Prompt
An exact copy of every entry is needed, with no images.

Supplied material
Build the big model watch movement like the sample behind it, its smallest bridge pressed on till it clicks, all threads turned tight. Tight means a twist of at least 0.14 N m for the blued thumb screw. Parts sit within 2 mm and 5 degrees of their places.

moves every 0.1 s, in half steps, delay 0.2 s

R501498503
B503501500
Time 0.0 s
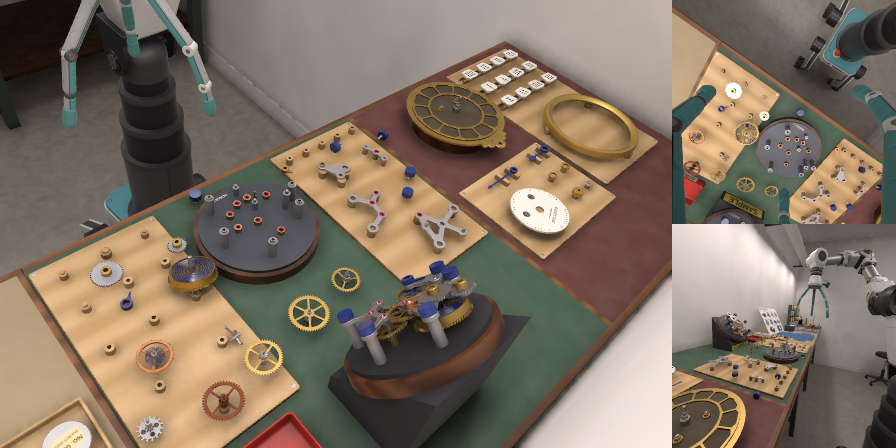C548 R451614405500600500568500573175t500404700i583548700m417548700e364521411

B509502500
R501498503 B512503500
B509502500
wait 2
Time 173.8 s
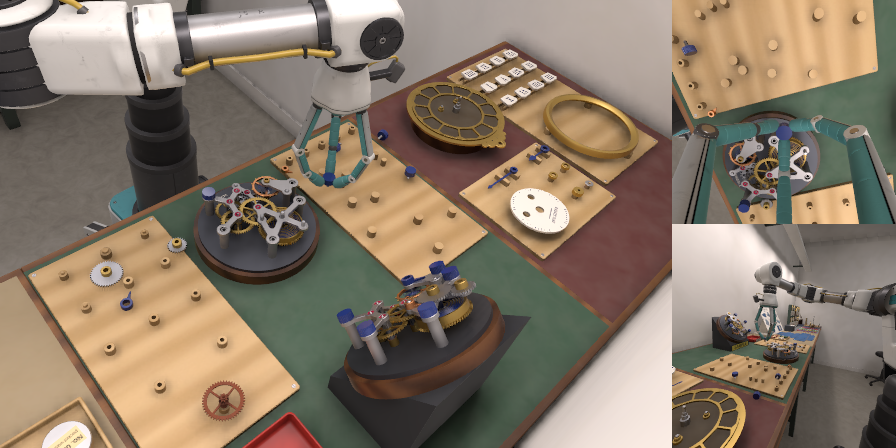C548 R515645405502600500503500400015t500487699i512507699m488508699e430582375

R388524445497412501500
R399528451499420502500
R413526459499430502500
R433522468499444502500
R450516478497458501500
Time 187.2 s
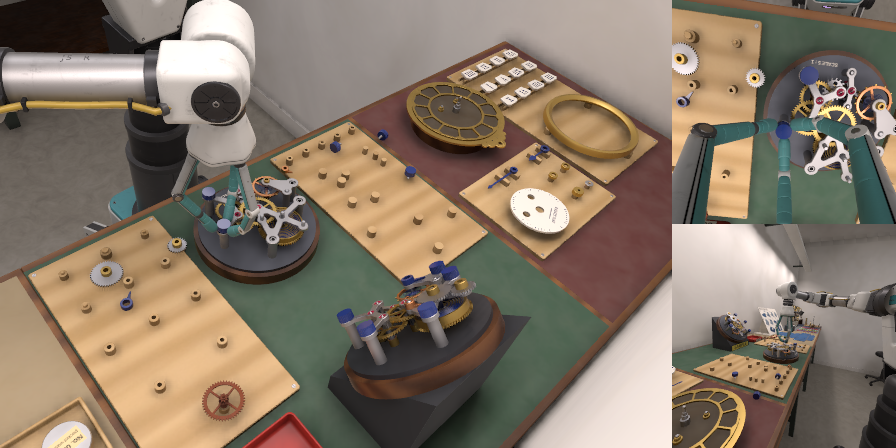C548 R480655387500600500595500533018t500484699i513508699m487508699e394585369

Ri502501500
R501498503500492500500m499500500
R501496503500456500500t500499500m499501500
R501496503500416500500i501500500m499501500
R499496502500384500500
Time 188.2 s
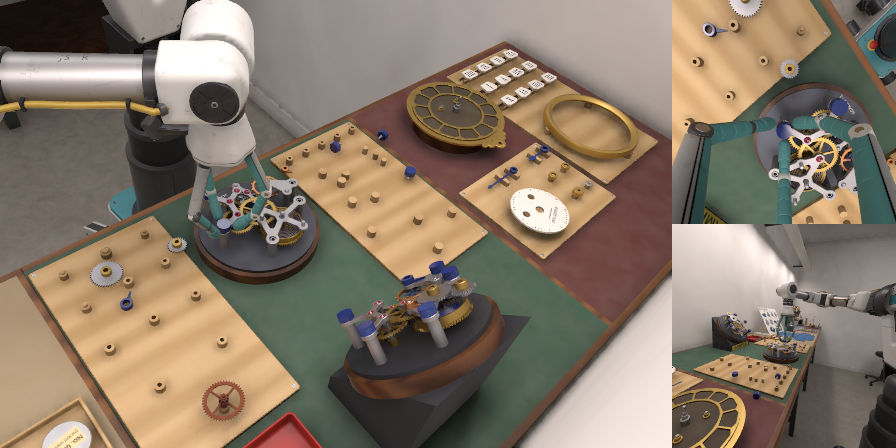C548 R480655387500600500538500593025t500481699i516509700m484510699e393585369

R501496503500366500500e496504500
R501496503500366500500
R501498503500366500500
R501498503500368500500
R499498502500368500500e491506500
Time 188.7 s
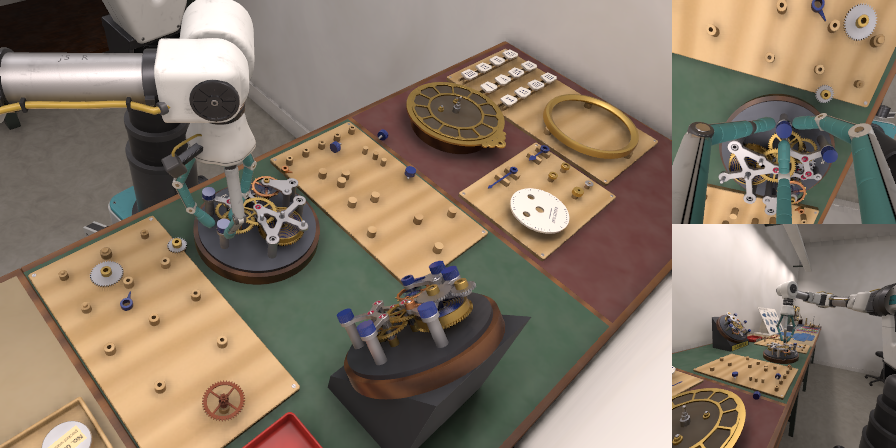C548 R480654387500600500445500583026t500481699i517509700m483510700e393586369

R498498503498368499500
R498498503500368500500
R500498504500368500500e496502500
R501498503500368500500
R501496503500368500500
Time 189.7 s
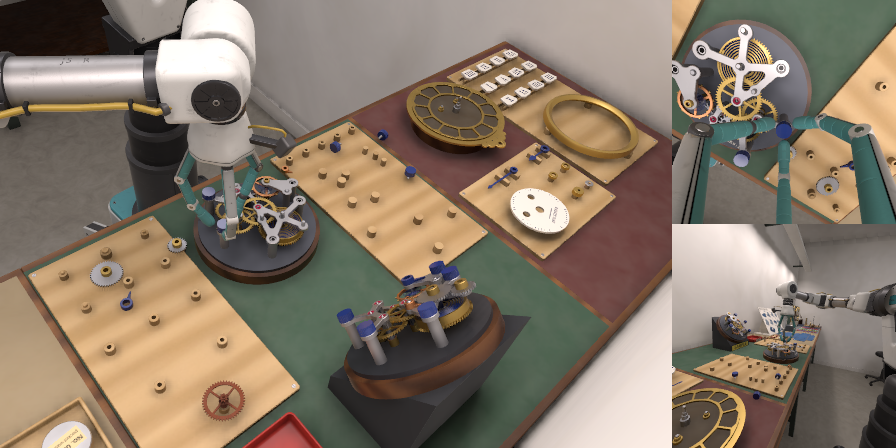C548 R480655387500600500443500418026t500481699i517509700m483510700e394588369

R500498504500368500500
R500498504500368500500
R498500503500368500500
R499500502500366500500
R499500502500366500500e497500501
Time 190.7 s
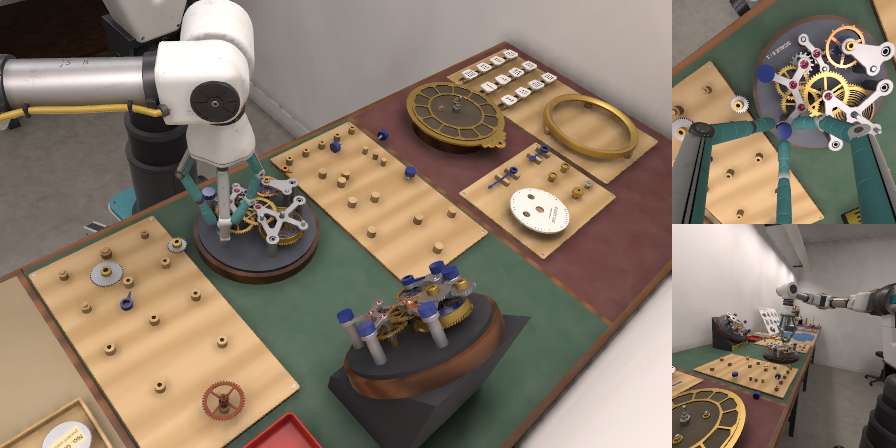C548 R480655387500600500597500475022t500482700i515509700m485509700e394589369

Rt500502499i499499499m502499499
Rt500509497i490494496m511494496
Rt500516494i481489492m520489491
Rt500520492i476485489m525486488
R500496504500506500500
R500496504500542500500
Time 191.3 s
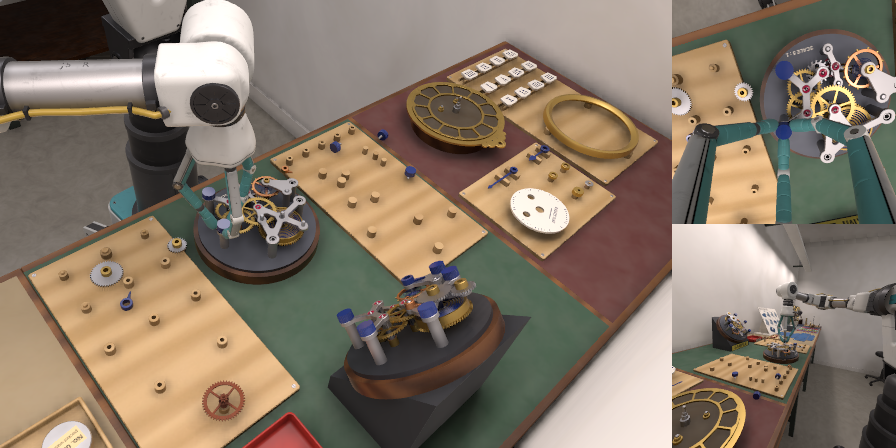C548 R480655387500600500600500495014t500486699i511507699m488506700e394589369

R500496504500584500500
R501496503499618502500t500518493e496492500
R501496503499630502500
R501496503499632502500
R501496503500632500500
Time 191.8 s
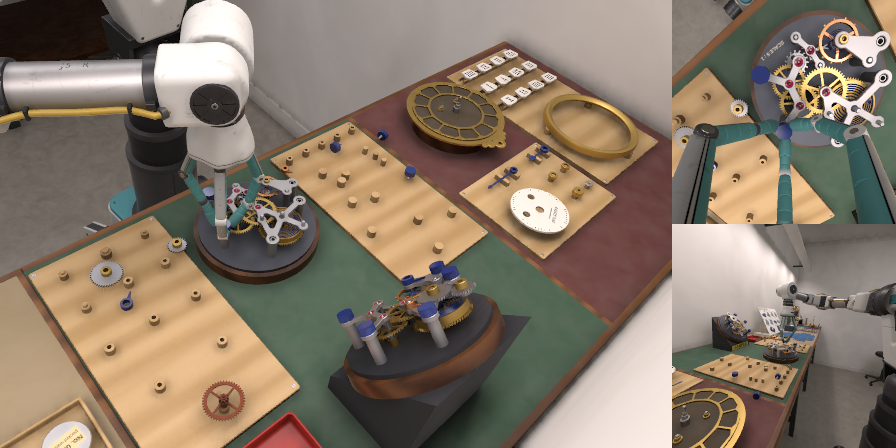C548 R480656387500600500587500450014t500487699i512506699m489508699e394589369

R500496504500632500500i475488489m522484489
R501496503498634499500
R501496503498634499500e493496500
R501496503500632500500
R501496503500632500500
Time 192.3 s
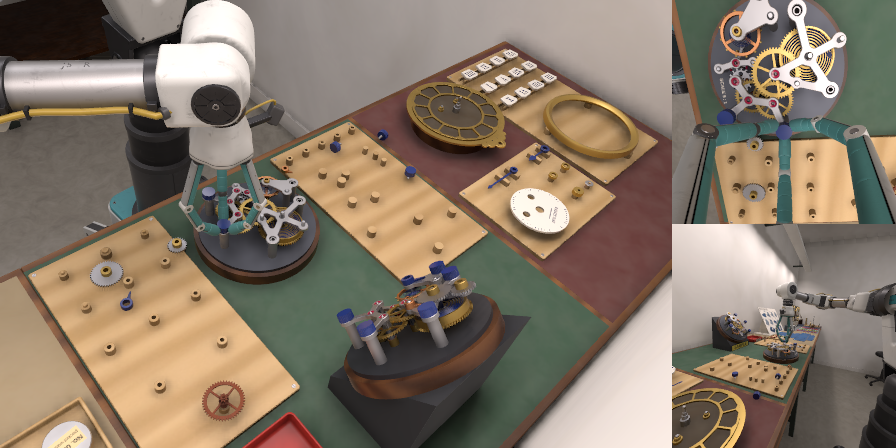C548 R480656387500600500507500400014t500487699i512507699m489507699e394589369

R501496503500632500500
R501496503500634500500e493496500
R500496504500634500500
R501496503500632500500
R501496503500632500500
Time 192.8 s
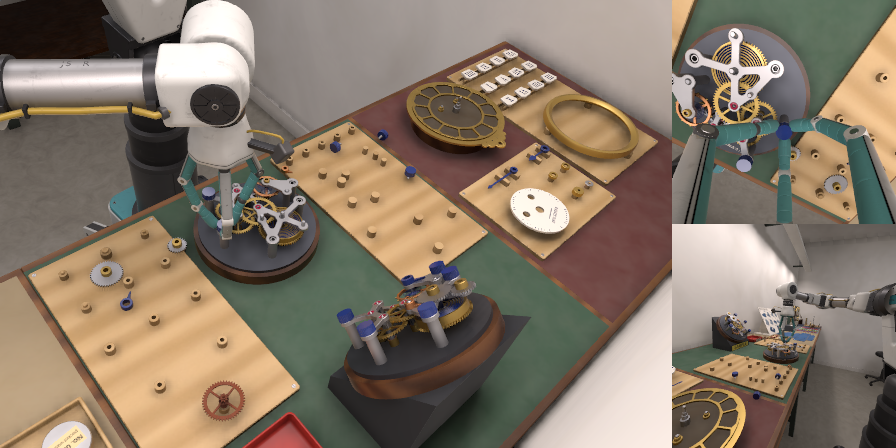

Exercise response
Build the big model watch movement like the sample behind it, its smallest bridge pressed on till it clicks, all threads turned tight. Tight means a twist of at least 0.14 N m for the blued thumb screw. Parts sit within 2 mm and 5 degrees of their places.

moves every 0.1 s, in half steps, delay 0.2 s

R501498503
B503501500
Time 0.0 s
C548 R451614405500600500568500573175t500404700i583548700m417548700e364521411

B509502500
R501498503 B512503500
B509502500
wait 2
Time 173.8 s
C548 R515645405502600500503500400015t500487699i512507699m488508699e430582375

R388524445497412501500
R399528451499420502500
R413526459499430502500
R433522468499444502500
R450516478497458501500
Time 187.2 s
C548 R480655387500600500595500533018t500484699i513508699m487508699e394585369

Ri502501500
R501498503500492500500m499500500
R501496503500456500500t500499500m499501500
R501496503500416500500i501500500m499501500
R499496502500384500500
Time 188.2 s
C548 R480655387500600500538500593025t500481699i516509700m484510699e393585369

R501496503500366500500e496504500
R501496503500366500500
R501498503500366500500
R501498503500368500500
R499498502500368500500e491506500
Time 188.7 s
C548 R480654387500600500445500583026t500481699i517509700m483510700e393586369

R498498503498368499500
R498498503500368500500
R500498504500368500500e496502500
R501498503500368500500
R501496503500368500500
Time 189.7 s
C548 R480655387500600500443500418026t500481699i517509700m483510700e394588369

R500498504500368500500
R500498504500368500500
R498500503500368500500
R499500502500366500500
R499500502500366500500e497500501
Time 190.7 s
C548 R480655387500600500597500475022t500482700i515509700m485509700e394589369

Rt500502499i499499499m502499499
Rt500509497i490494496m511494496
Rt500516494i481489492m520489491
Rt500520492i476485489m525486488
R500496504500506500500
R500496504500542500500
Time 191.3 s
C548 R480655387500600500600500495014t500486699i511507699m488506700e394589369

R500496504500584500500
R501496503499618502500t500518493e496492500
R501496503499630502500
R501496503499632502500
R501496503500632500500
Time 191.8 s
C548 R480656387500600500587500450014t500487699i512506699m489508699e394589369

R500496504500632500500i475488489m522484489
R501496503498634499500
R501496503498634499500e493496500
R501496503500632500500
R501496503500632500500
Time 192.3 s
C548 R480656387500600500507500400014t500487699i512507699m489507699e394589369

R501496503500632500500
R501496503500634500500e493496500
R500496504500634500500
R501496503500632500500
R501496503500632500500
Time 192.8 s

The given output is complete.